Bible Commentaries
Deuteronomy 25

Barnes' Notes on the Whole BibleBarnes' Notes

Verses 1-2

Scourging is named as a penalty in Leviticus 19:20. The beating here spoken of would be on the back with a rod or stick (compare Proverbs 10:13; Proverbs 19:29; Proverbs 26:3).

Verse 3

The Jews to keep within the letter of the law fixed 39 stripes as the maximum (compare the marginal reference.). Forty signifies the full measure of judgment (compare Genesis 7:12; Numbers 14:33-34); but the son of Israel was not to be lashed like a slave at the mercy of another. The judge was always to be present to see that the Law in this particular was not overpassed.

Verse 4

Compare the marginal references. In other kinds of labor the oxen were usually muzzled.
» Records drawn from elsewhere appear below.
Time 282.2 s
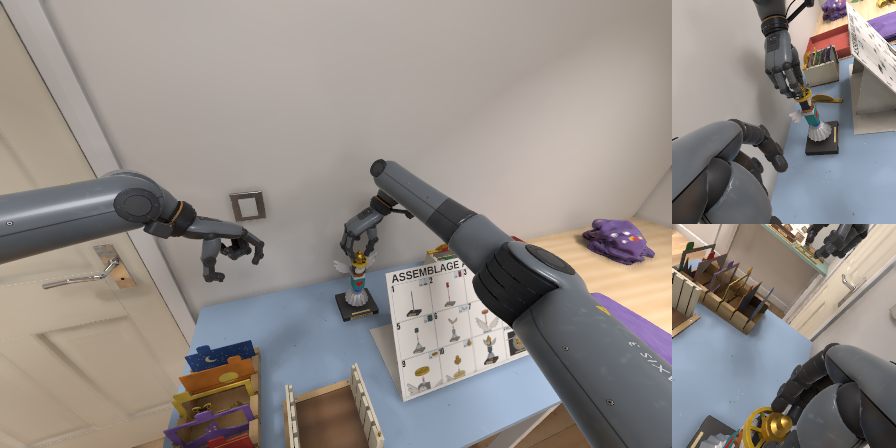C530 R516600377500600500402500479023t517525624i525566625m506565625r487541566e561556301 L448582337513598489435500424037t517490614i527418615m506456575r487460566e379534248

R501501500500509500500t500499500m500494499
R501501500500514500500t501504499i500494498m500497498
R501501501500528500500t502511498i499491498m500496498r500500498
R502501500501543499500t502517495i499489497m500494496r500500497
When driven to and fro over the threshing-floor in order to stamp out the grain from the chaff, they were to be allowed to partake of the fruits of their labors.

Verses 5-10

The house ... - Equivalent to “the house of the barefooted one.” To go barefoot was a sign of the most abject condition; compare 2 Samuel 15:30.

Verse 12

This is the only mutilation prescribed by the Law of Moses, unless we except the retaliation prescribed as a punishment for the infliction on another of bodily injuries Leviticus 24:19-20. The act in question was probably not rare in the times and countries for which the Law of Moses was designed. It is of course to be understood that the act was willful, and that the prescribed punishment would be inflicted according to the sentence of the judges.

Verses 13-19

It was not after the spirit or mission of the Law to aim at overcoming inveterate opposition by love and by attempts at conversion (contrast Luke 9:55-56). The law taught God’s hatred of sin and of rebellion against Him by enjoining the extinction of the obstinate sinner. The Amalekites were a kindred people Genesis 36:15-16; and living as they did in the peninsula of Sinai, they could not but have well known the mighty acts God had done for His people in Egypt and the Red Sea; yet they manifested from the first a persistent hostility to Israel (compare Exodus 17:8, and note; Numbers 14:45). They provoked therefore the sentence here pronounced, which was executed at last by Saul (1 Samuel 15:3 ff).